So, I’ve been studying DLL Injection lately. There are a lot of online examples with source code. However many of them stop after successful injection. I’d like to know, after injecting code into an applications memory; how does one take control of (or acquire) existing objects in the target applications memory?
Take DirectX for example. Let’s say I wanted to give myself unlimited ammo in a game, or I wanted to draw some other graphics over the window.
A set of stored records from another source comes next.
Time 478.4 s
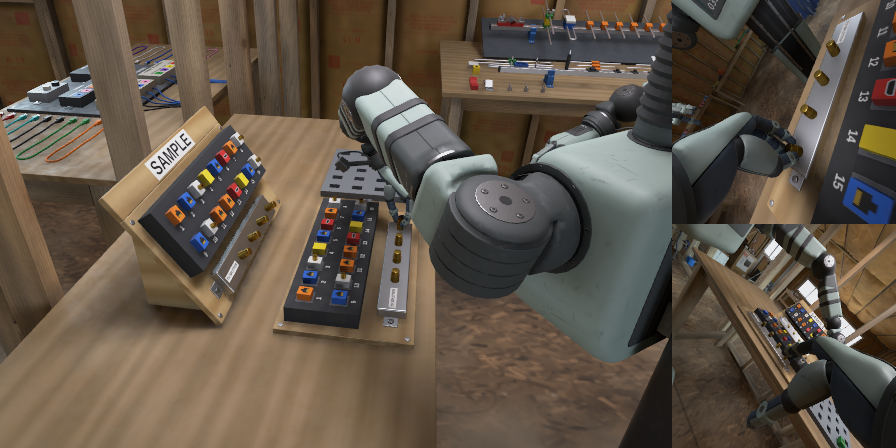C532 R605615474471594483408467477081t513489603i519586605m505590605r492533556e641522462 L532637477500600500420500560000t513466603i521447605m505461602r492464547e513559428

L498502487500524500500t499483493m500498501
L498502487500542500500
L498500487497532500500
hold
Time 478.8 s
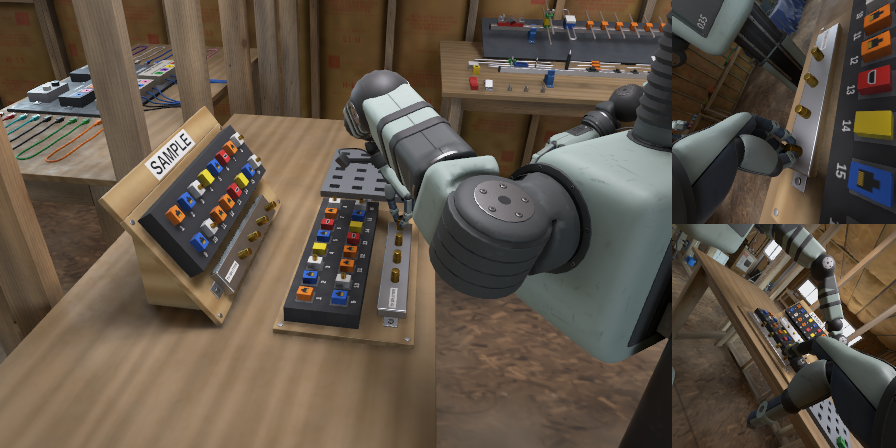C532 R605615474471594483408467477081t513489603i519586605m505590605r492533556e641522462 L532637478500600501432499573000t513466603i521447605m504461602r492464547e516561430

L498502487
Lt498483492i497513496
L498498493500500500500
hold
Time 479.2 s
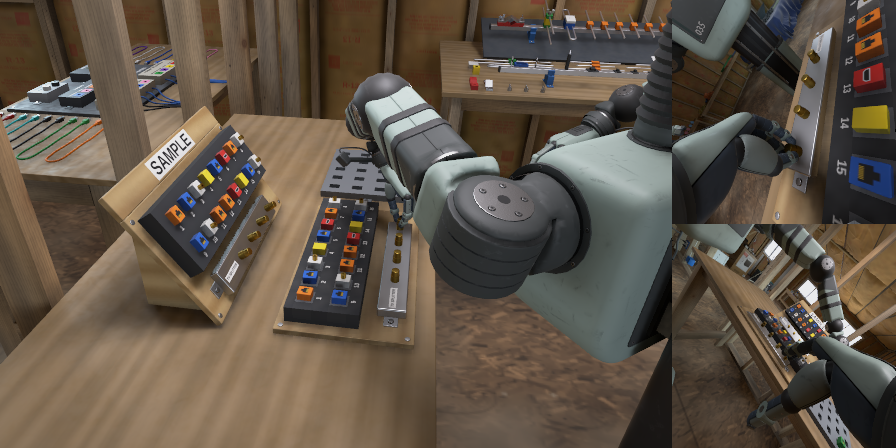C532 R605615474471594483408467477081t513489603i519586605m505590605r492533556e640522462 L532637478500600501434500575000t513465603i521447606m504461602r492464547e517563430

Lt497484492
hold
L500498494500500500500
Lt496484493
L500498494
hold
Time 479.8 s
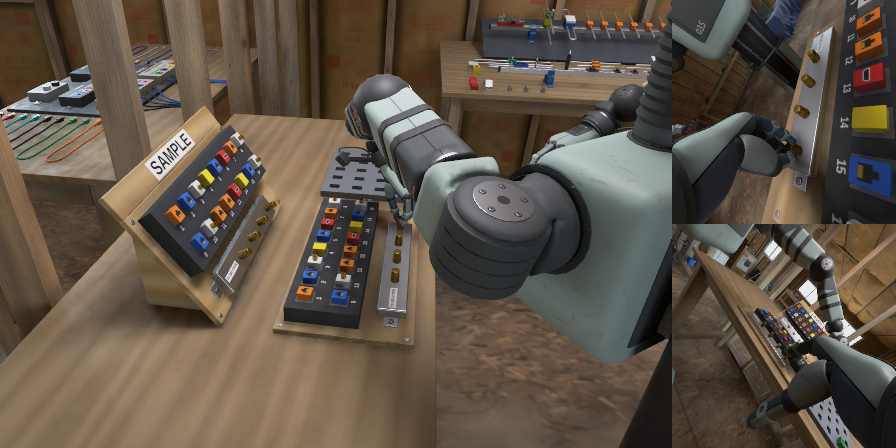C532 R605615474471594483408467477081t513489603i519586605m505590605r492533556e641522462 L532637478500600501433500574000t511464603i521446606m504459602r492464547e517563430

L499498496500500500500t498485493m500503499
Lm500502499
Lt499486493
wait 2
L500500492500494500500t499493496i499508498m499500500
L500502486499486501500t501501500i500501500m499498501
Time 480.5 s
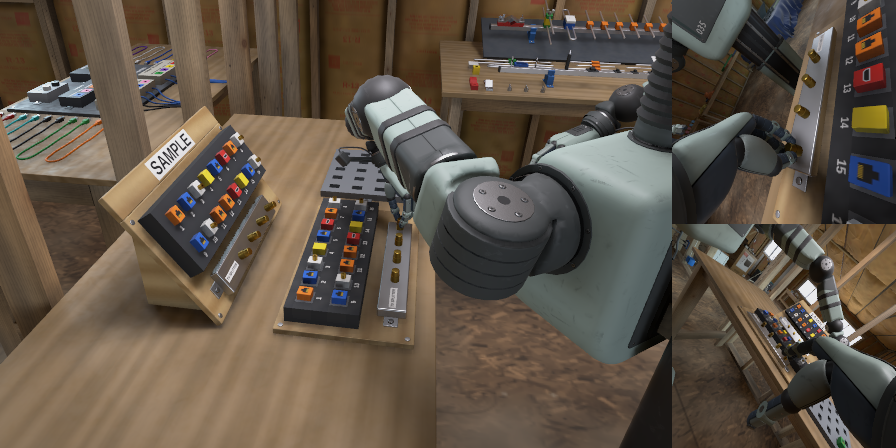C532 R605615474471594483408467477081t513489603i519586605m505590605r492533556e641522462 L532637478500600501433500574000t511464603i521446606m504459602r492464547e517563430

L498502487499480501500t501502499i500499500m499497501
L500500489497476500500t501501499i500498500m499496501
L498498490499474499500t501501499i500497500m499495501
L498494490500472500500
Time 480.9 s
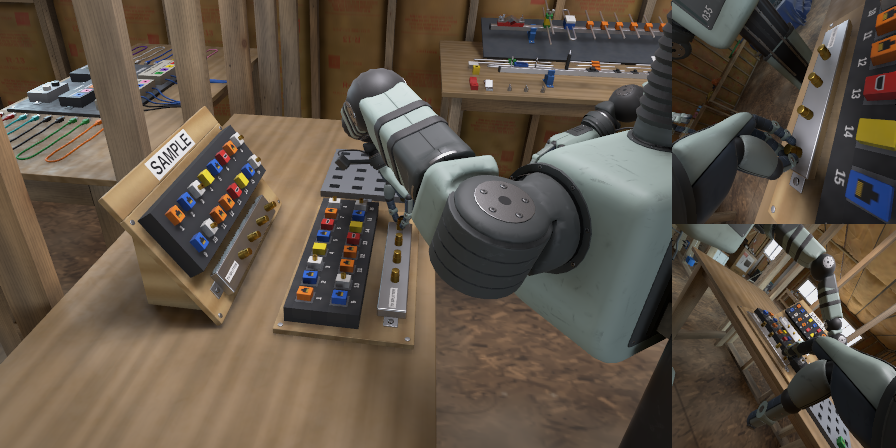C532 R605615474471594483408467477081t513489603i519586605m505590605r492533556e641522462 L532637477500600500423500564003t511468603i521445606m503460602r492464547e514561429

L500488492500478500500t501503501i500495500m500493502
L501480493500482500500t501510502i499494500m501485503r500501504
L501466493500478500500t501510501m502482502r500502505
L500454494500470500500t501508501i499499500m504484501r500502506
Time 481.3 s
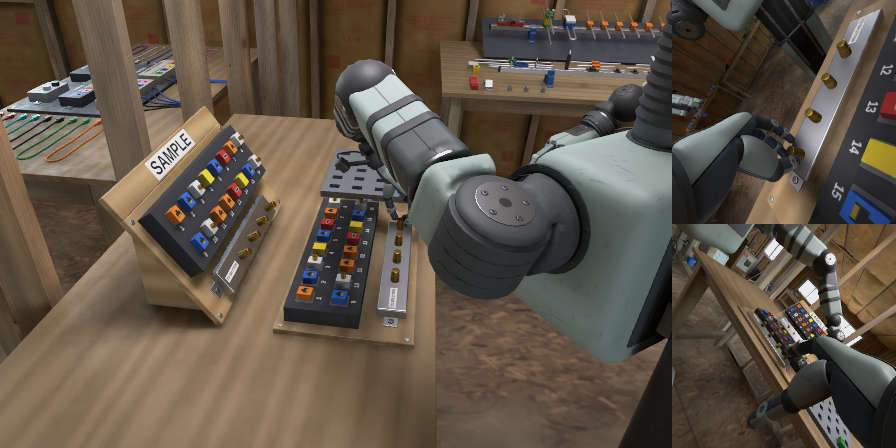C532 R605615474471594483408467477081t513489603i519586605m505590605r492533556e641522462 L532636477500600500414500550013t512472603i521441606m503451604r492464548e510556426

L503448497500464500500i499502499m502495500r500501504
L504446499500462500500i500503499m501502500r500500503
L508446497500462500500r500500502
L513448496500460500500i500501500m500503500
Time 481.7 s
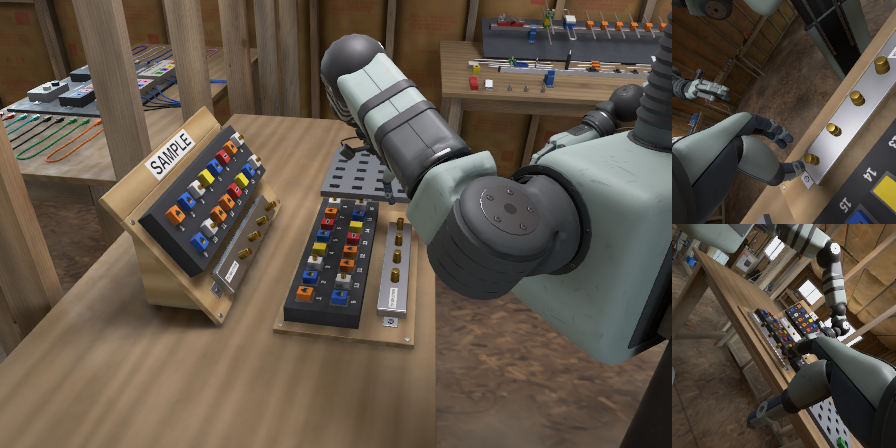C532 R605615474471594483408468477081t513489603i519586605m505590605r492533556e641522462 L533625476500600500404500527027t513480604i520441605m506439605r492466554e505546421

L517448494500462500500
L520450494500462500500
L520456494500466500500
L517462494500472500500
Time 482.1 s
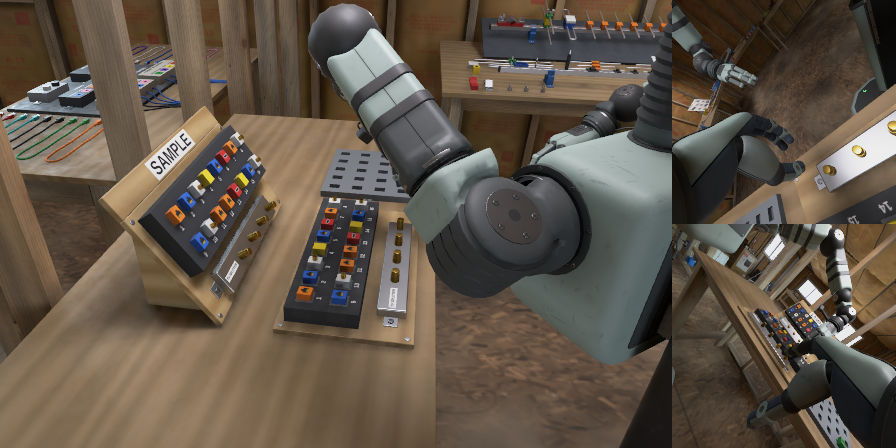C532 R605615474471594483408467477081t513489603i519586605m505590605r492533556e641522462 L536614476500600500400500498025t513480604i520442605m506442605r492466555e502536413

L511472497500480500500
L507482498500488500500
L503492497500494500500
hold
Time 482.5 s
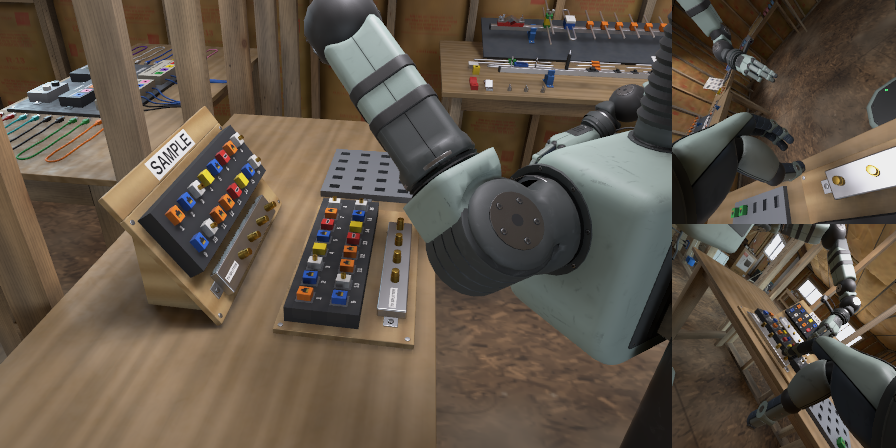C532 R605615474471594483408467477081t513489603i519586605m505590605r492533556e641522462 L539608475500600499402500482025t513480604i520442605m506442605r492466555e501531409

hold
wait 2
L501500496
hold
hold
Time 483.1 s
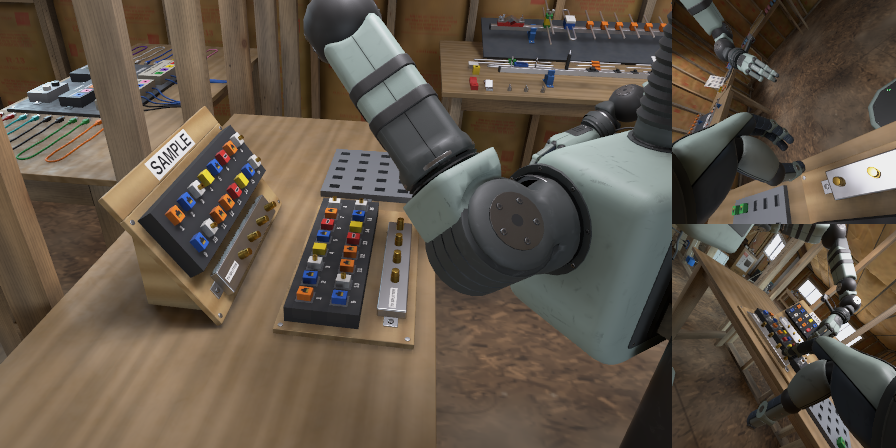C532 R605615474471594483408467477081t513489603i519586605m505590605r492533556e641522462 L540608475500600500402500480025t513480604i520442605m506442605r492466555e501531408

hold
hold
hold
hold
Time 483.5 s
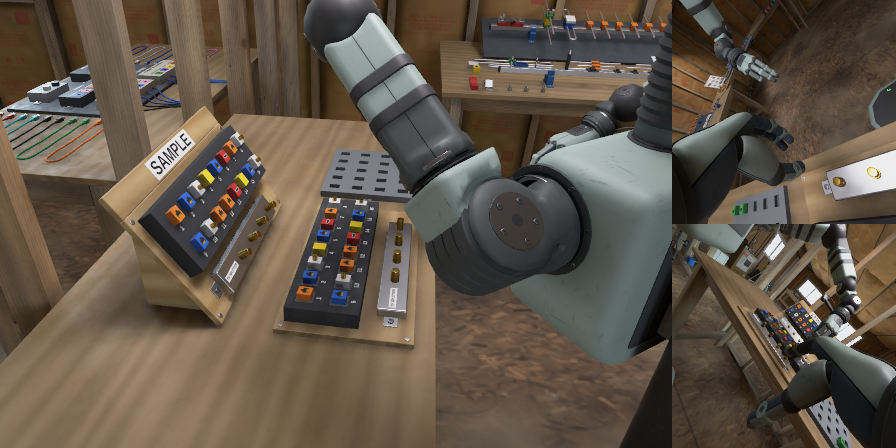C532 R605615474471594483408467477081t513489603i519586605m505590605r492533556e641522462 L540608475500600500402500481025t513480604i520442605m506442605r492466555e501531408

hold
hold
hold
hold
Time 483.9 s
To do the latter, I’d have to get a reference to the IDXGISwapChain object.
Would something like this work, where we use GetProcAddress() to get the object reference from d3d11.dll? (Note, I haven't tested this code, not sure it will even work)
FNC3DC11 IDXGISwapChain_out;
TCHAR szDllPath[MAX_PATH] = { 0 };
GetSystemDirectory(szDllPath, MAX_PATH);
// We have to specify the full path to avoid the search order (found in Win32 folder)
lstrcat(szDllPath, "\\d3d11.dll");
HMODULE hDll = LoadLibrary(szDllPath);
if(hDll == NULL)
{
return FALSE;
}
// Pointer to the original function
IDXGISwapChain_out = (FND3DC9)GetProcAddress(hDll, "IDXGISwapChain");
if(IDXGISwapChain_out == NULL)
{
FreeLibrary(hDll);
return FALSE;
}
//Do things with IDXGISwapChain_out...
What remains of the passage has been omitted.